Colvera for Detection of Disease Recurrence

Colorectal Adenocarcinoma Clinical Trial

NOVA

Official title:
Evaluation of the Performance of the Clinical Genomics Colvera Test in the Detection of Disease Recurrence in Patients Diagnosed With Colorectal Cancer- "NOVA"

Clinical Trial Details — Status: Completed

Administrative data
NCT number NCT03706235
Other study ID # CG001
Secondary ID
Status Completed
Phase
First received
Last updated
Start date February 1, 2018
Est. completion date April 29, 2020

Study information
Verified date July 2020
Source Clinical Genomics Pathology
Contact n/a
Is FDA regulated No
Health authority
Study type Observational

Clinical Trial Summary

To compare the sensitivity and specificity estimates of Colvera with that of a commercially available CEA test for detection of recurrent disease in CRC subjects who are undergoing surveillance for recurrence.

Description:

This is an observational, prospective comparison study, where blood is collected for assay of methylated BCAT1 and IKZF1 DNA and CEA, from subjects who have undergone curative treatment for primary CRC of stages II and III (AJCC) and who are in remission and scheduled for follow-up radiological imaging as part of their surveillance program for recurrence.

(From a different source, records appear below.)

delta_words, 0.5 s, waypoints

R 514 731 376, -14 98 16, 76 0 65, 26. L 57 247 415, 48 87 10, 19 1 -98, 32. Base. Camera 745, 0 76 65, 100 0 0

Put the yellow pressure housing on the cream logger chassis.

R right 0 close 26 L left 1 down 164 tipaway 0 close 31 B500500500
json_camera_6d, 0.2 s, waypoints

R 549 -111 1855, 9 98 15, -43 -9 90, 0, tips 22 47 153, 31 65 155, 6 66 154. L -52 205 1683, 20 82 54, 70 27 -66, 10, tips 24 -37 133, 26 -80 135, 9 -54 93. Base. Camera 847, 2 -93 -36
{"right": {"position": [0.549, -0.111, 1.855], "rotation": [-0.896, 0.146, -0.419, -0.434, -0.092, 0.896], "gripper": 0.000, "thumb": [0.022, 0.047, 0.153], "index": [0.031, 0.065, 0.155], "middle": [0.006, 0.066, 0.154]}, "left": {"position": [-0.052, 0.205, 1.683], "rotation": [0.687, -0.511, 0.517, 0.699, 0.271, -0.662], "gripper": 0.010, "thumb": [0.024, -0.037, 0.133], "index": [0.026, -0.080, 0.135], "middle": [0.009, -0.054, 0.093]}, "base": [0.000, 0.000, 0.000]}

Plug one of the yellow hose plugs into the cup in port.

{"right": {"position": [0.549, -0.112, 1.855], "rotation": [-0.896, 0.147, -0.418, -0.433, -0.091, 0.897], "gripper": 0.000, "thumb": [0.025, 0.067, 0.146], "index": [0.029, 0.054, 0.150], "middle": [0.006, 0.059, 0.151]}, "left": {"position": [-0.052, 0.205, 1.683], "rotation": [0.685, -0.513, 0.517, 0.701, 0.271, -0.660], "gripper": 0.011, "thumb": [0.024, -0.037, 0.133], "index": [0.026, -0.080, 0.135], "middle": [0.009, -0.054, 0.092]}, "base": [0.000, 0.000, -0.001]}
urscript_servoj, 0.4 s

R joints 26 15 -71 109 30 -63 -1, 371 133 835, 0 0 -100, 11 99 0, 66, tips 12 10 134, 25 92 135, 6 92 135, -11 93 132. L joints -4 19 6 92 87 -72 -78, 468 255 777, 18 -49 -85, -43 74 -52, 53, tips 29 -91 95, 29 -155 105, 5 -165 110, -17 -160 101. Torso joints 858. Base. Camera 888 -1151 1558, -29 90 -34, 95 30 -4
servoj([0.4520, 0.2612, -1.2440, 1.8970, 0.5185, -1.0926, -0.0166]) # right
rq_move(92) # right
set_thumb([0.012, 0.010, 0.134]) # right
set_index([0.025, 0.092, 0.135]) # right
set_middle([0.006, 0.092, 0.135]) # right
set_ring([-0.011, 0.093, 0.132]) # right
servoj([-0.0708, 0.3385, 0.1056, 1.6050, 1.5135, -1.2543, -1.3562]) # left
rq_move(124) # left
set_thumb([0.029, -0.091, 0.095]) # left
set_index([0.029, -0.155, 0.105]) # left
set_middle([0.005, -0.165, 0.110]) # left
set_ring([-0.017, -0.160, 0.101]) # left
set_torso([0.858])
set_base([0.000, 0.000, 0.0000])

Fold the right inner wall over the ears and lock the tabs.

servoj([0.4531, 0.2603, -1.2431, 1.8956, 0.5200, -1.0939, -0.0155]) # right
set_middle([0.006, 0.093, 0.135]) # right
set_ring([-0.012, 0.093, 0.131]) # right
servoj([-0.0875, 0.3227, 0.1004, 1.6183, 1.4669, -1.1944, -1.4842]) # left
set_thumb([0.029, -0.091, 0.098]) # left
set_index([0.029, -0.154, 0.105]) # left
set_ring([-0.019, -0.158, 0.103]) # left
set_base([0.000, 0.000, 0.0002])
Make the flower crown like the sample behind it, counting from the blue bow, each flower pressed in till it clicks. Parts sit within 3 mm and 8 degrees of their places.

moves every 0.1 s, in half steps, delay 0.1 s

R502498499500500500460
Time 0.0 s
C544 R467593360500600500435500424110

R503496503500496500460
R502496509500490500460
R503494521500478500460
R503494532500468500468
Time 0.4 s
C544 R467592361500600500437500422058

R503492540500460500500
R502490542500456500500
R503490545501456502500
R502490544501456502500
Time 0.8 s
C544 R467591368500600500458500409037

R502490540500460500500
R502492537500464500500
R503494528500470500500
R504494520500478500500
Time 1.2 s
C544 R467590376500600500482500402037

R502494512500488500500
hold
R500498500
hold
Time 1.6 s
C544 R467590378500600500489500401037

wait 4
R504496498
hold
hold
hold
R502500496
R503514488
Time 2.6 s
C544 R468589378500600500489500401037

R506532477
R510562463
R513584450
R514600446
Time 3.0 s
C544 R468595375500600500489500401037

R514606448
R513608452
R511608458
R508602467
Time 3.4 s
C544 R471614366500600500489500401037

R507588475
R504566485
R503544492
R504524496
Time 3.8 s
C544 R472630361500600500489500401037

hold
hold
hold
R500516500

Participation is for one visit only as part of each subject's surveillance-monitoring schedule. Two K2-EDTA blood tubes and two PAXgene™ tubes will be collected Any evidence of methylated BCAT1 and/or IKZF1 DNA in blood represents a Colvera "positive" result. CEA levels of 5ug/L or higher will represent a "positive" result. Sensitivity and specificity of the Colvera and CEA test will be estimated and compared in a paired fashion in each case where recurrence status has been investigated and determined by the site clinical management team. Blood testing shall be performed and analyzed by qualified staff blinded to clinical status. This is a cross-sectional observational non-significant risk study, and test results will not be used for clinical management, i.e. there will be no interventions in subjects consenting to participate in this Research Study.

Recruitment information / eligibility
Status Completed
Enrollment 488
Est. completion date April 29, 2020
Est. primary completion date August 16, 2019
Accepts healthy volunteers No
Gender All
Age group 18 Years and older
Eligibility Inclusion Criteria:

1. Subject is 18 years or older, and capable and willing to provide informed consent.

2. Subject has undergone curative treatment for primary CRC of stages II and III (AJCC).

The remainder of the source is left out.